セイルはエアレットに協力して貰い、植物の香りに魔力を乗せた導きの風をアースハウンドとスカイフレイムそれぞれの種族に送った。彼らはその導きに従い、ほぼ同じタイミングで水源にたどり着いた。しかし、最初の出会いは予想通りスムーズではなかった。

アースハウンドのリーダーは低く唸り、スカイフレイムの頭領も警戒を強めた。どちらも自分たちの縄張りを主張し、協力するという発想には至らなかった。

「やっぱり、これだけじゃだめかぁ……」

予想はしていたが、上手くいかない状況にセイルは肩を落とした。

しかしリーネは静かな微笑みを浮かべて、セイルに様子を見るように促した。

「焦らないで、セイル。彼らが気づくまでには時間が必要よ。」

セイルはリーネの言葉に励まされ、再び水晶球に目を向けた。

数日後、ある出来事がきっかけで状況が変わり始めた。水源近くに生息していた巨大な捕食者が、スカイフレイムの一羽を襲ったのだ。そこに偶々居合わせたアースハウンドの一頭が、とっさの判断でその捕食者を追い払った。

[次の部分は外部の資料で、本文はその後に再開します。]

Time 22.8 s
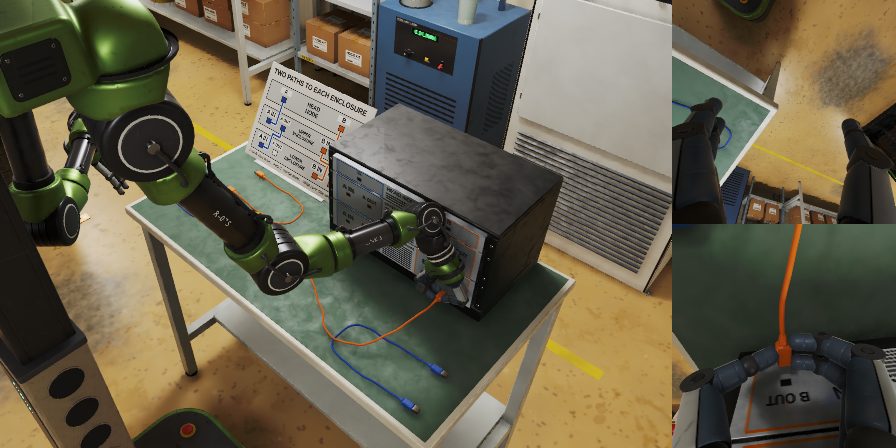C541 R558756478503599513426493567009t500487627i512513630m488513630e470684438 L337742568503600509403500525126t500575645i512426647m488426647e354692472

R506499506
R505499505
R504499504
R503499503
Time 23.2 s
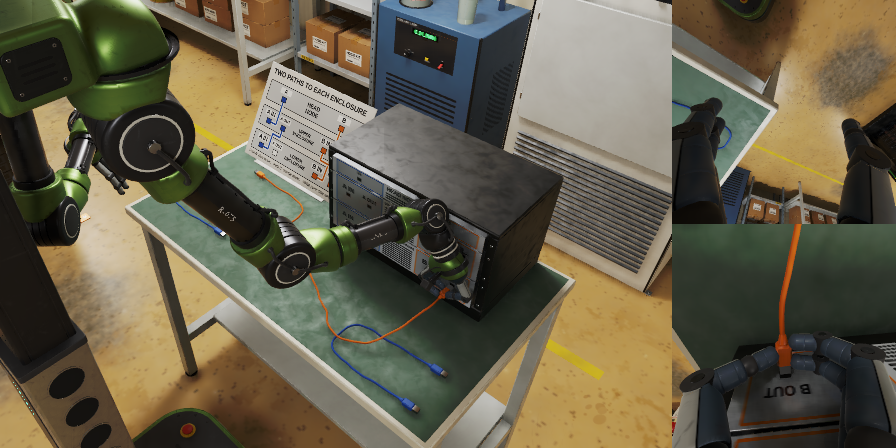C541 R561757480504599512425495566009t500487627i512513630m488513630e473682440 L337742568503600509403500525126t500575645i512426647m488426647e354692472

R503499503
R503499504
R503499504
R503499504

仲間を助けられたスカイフレイムたちはぎこちないながらもアースハウンドへの感謝を示し始めた。そこからアースハウンドたちもまた、和解の道を探るうちにスカイフレイムが樹上から警戒することで、自分たちが安心して水を飲めることに気づいた。水源の地を共有して守り、利用するうちに徐々に、両者の間に信頼が芽生えていった。

そうして、水源周辺はアースハウンドとスカイフレイムが共同で管理する区域となり、争いは終わりを迎えた。セイルはその様子を見守りながら、胸に熱い感情が込み上げてくるのを感じた。

「きっかけは捕食者から助けたことだろうけど、彼らは共存を選ぶことができた。これで良かったんだよな?」

リーネはセイルの問いに頷きつつも、諭すように一言付け加えた。

「そうね。彼らは自分たちで未来を選んだわ。けれど、種の存続、繁栄のためには争いもまた選択肢の一つよ。」

「分かってるよ。いつもこんなに都合良くはいかないだろうしな。それでも、今回は無事に解決してよかった。」

「セイル様はお優しいのですね。」

フィエナはそう言って柔らかい笑みを浮かべた。
セイルは照れ臭そうに笑ってそれを否定した。

「そんなんじゃない。単に俺の我が儘みたいなものだよ。」

争いの道を越え、共存の道を歩み始めた彼らの姿は、セイルの創造主としての思いを新たにするものだった。水晶球の中の世界は、今日もゆっくりと成長を続けていた。